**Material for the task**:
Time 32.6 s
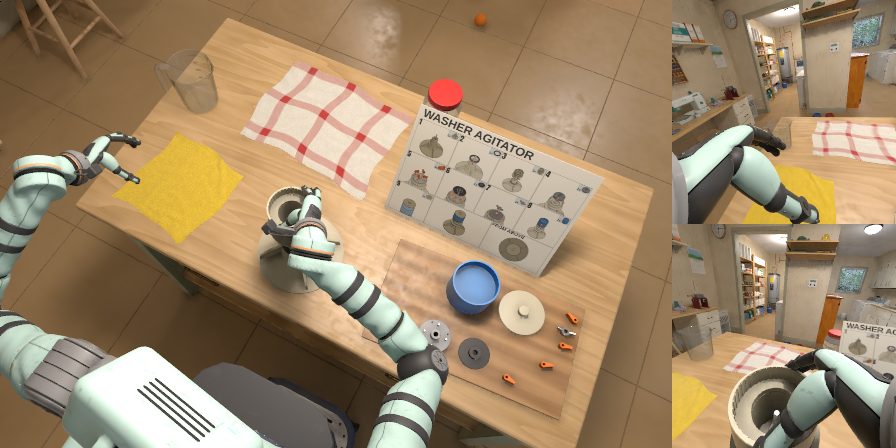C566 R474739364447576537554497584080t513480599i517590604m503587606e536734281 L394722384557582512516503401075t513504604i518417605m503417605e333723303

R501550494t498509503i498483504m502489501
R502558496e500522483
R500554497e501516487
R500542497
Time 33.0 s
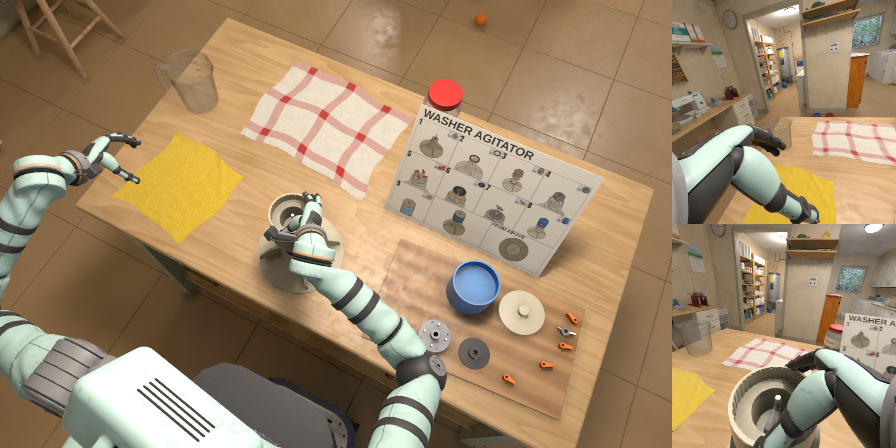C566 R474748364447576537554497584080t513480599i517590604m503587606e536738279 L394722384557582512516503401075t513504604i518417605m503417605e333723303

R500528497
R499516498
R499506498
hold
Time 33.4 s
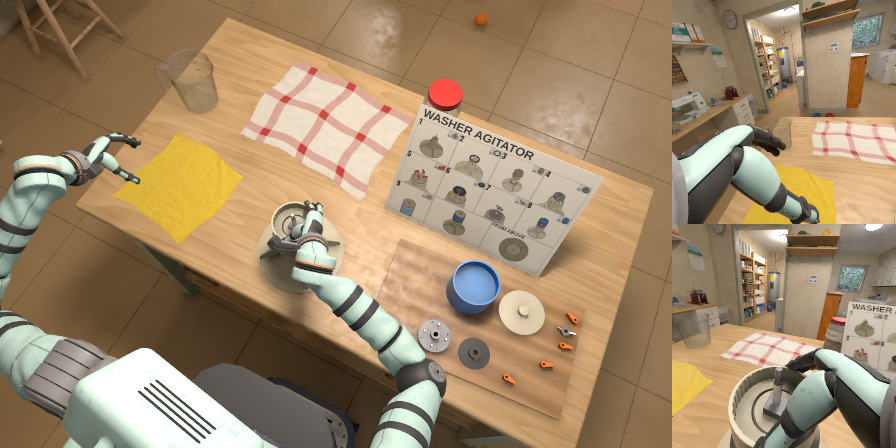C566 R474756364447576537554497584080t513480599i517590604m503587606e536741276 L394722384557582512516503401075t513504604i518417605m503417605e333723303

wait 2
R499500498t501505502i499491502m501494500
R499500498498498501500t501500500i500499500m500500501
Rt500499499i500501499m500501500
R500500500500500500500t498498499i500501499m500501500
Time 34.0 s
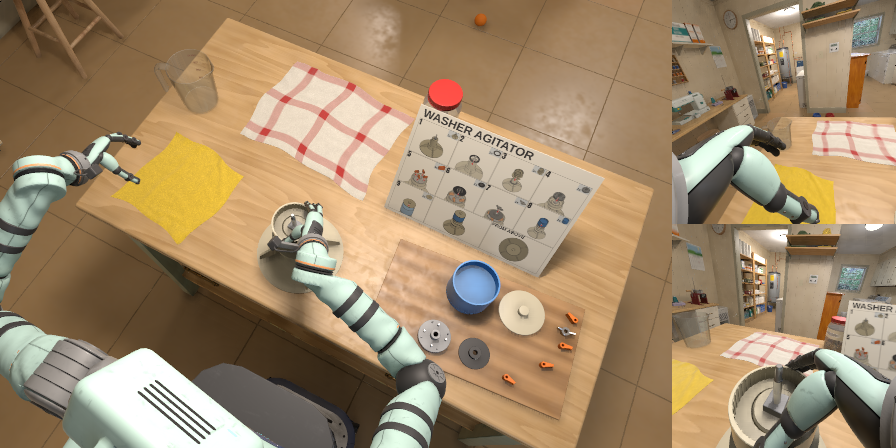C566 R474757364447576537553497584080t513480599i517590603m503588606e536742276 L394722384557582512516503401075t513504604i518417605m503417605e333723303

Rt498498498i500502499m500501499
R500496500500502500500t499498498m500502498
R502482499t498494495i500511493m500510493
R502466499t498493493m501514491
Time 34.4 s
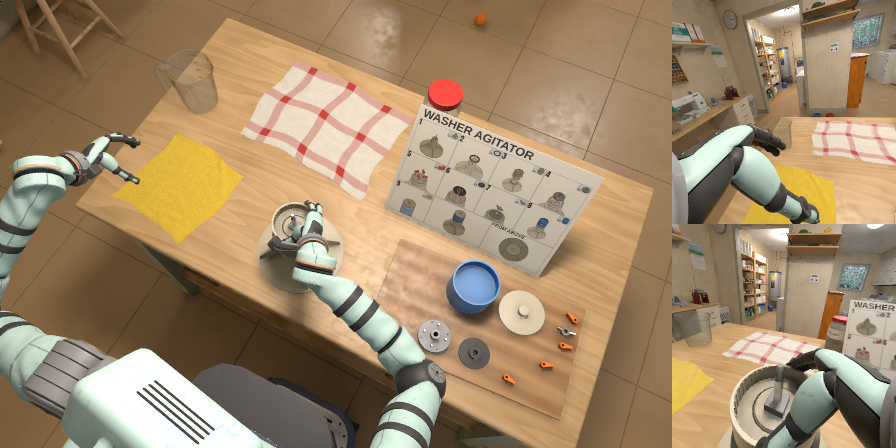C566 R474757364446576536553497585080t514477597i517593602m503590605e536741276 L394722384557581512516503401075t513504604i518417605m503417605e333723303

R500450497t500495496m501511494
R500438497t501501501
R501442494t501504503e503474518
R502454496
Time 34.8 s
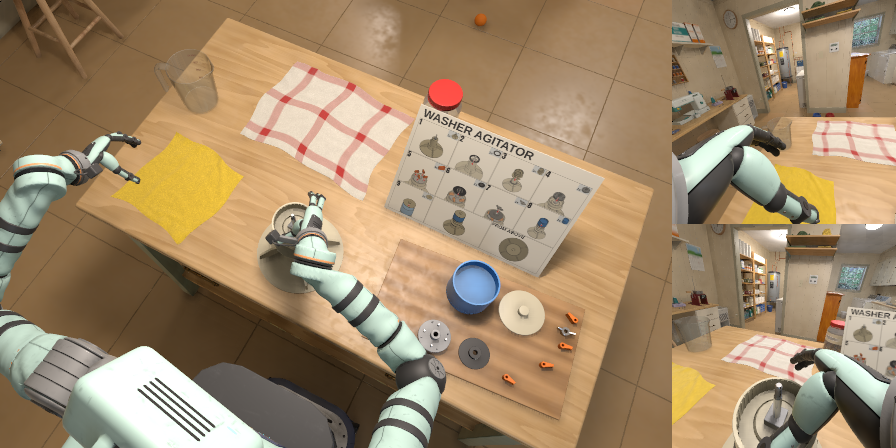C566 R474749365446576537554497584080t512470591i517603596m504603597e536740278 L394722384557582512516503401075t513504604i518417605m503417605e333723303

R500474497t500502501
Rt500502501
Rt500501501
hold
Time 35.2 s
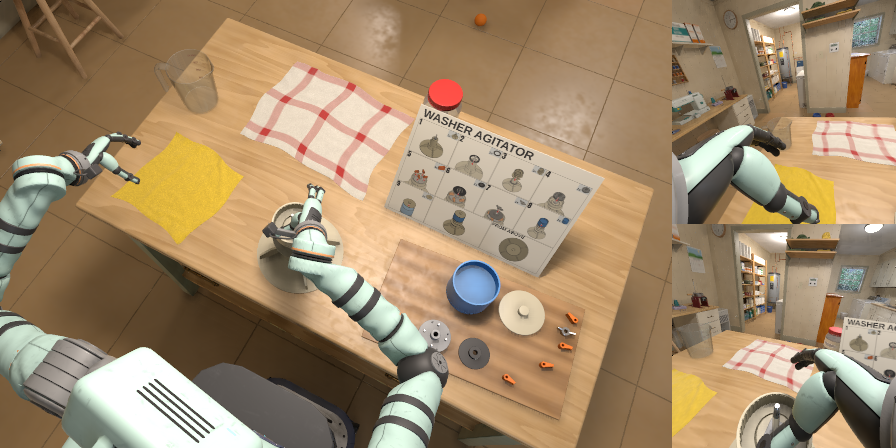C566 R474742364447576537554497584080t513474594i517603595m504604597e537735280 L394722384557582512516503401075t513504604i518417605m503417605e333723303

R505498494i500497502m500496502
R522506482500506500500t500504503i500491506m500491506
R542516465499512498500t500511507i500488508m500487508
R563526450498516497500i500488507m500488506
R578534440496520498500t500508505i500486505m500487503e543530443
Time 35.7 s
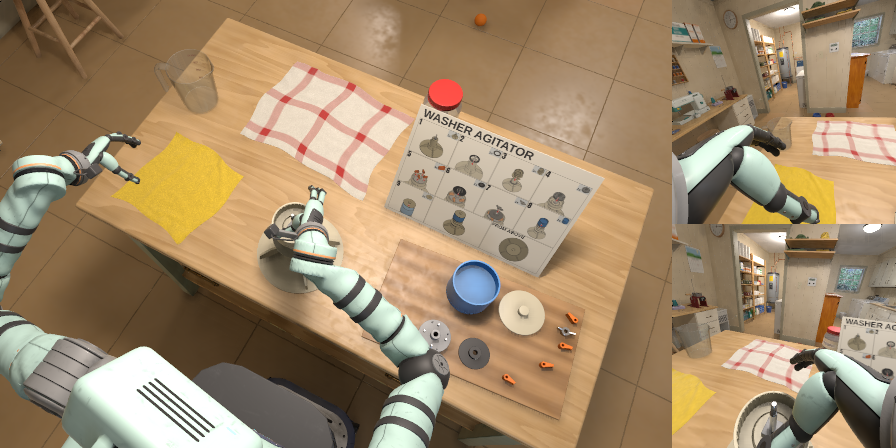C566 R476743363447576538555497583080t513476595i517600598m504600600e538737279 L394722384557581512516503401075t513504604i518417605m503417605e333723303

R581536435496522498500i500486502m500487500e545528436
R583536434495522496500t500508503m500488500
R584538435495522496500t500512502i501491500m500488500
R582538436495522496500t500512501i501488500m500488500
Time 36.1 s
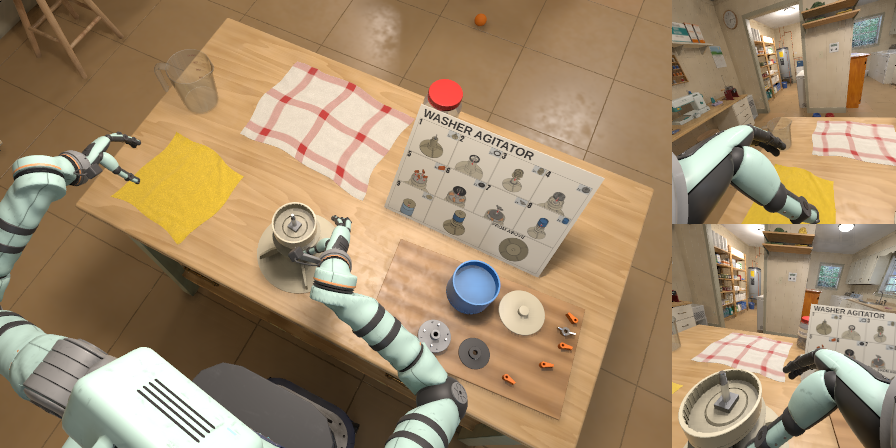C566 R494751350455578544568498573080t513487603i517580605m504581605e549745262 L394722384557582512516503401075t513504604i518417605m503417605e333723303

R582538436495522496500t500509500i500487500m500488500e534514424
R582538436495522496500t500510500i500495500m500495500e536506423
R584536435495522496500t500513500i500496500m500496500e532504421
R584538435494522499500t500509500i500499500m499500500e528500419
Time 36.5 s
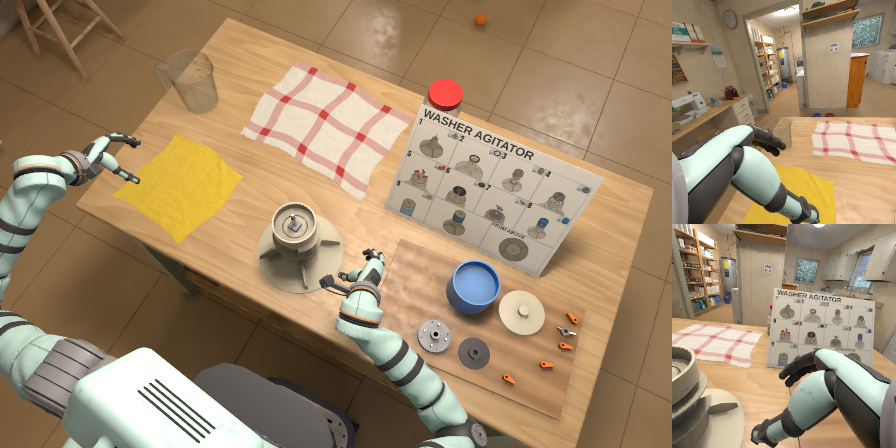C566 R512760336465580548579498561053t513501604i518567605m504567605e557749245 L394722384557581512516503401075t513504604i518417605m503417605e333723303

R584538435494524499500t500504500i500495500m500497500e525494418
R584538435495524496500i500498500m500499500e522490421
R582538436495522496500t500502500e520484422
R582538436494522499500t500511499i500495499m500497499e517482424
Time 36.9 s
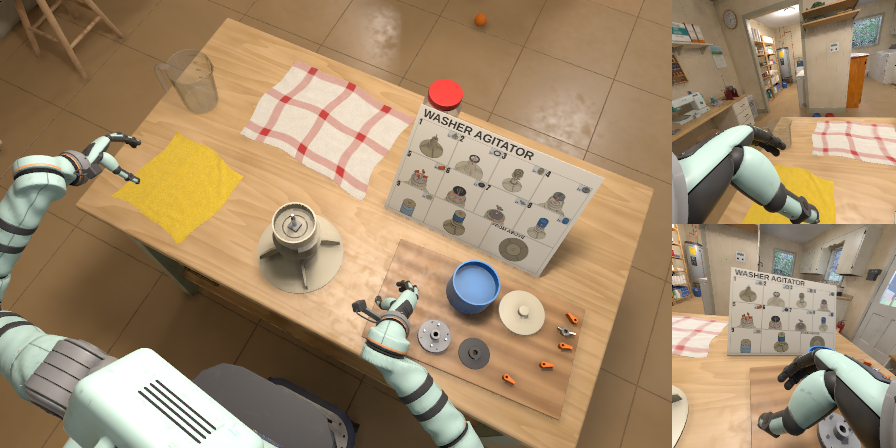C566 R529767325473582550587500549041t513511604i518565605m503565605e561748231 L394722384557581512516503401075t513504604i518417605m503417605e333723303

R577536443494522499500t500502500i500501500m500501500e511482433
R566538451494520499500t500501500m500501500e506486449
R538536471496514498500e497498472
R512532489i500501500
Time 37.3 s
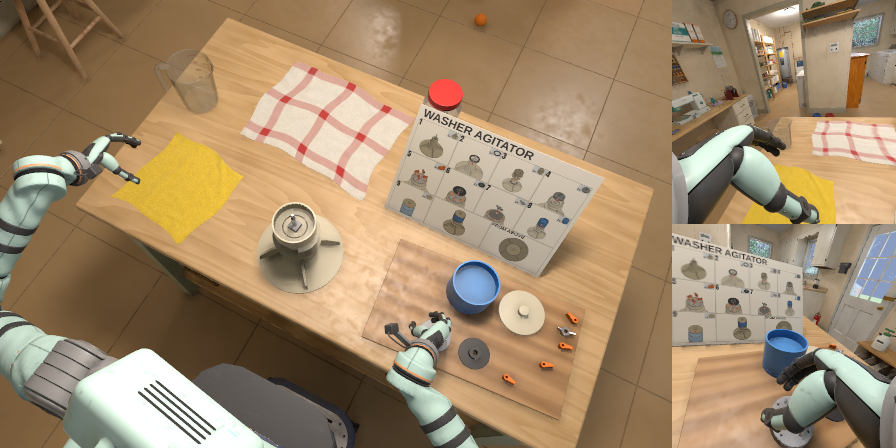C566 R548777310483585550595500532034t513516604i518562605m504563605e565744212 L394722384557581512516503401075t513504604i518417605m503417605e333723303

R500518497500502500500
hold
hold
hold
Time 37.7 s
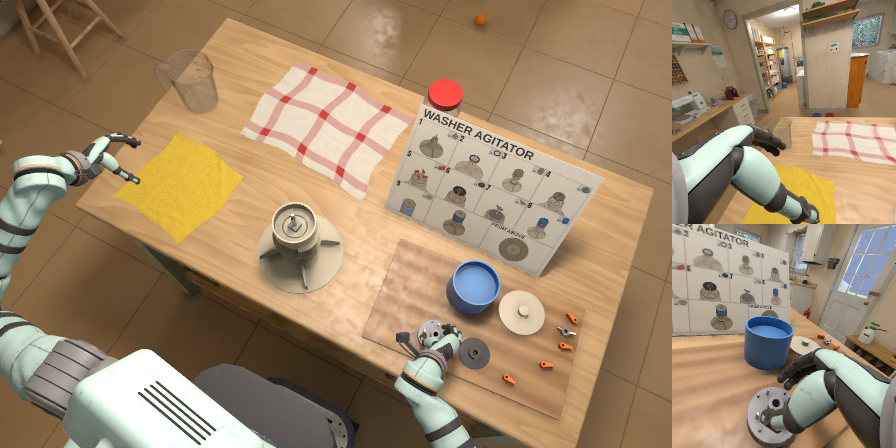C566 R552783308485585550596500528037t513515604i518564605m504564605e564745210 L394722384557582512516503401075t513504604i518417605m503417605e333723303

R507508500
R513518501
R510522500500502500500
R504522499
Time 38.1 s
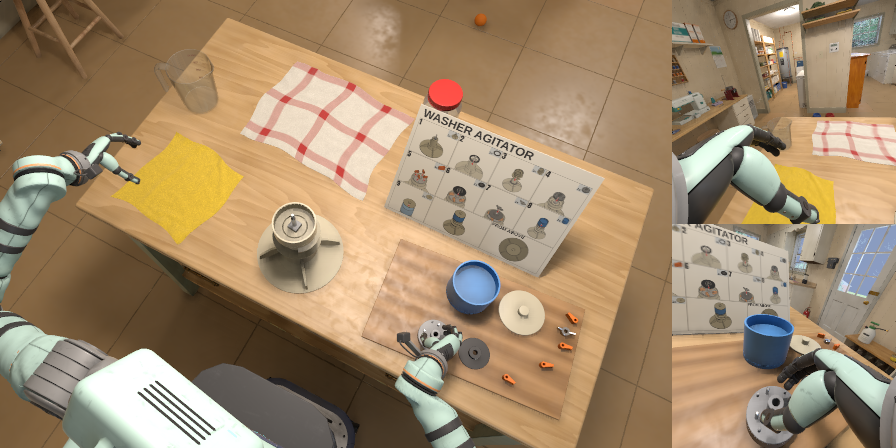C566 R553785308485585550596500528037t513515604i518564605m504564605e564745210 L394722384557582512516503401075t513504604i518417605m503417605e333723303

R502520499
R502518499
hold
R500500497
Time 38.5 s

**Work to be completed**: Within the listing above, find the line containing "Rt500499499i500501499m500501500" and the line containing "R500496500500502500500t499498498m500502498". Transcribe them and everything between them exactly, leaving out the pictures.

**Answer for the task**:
Rt500499499i500501499m500501500
R500500500500500500500t498498499i500501499m500501500
Time 34.0 s
C566 R474757364447576537553497584080t513480599i517590603m503588606e536742276 L394722384557582512516503401075t513504604i518417605m503417605e333723303

Rt498498498i500502499m500501499
R500496500500502500500t499498498m500502498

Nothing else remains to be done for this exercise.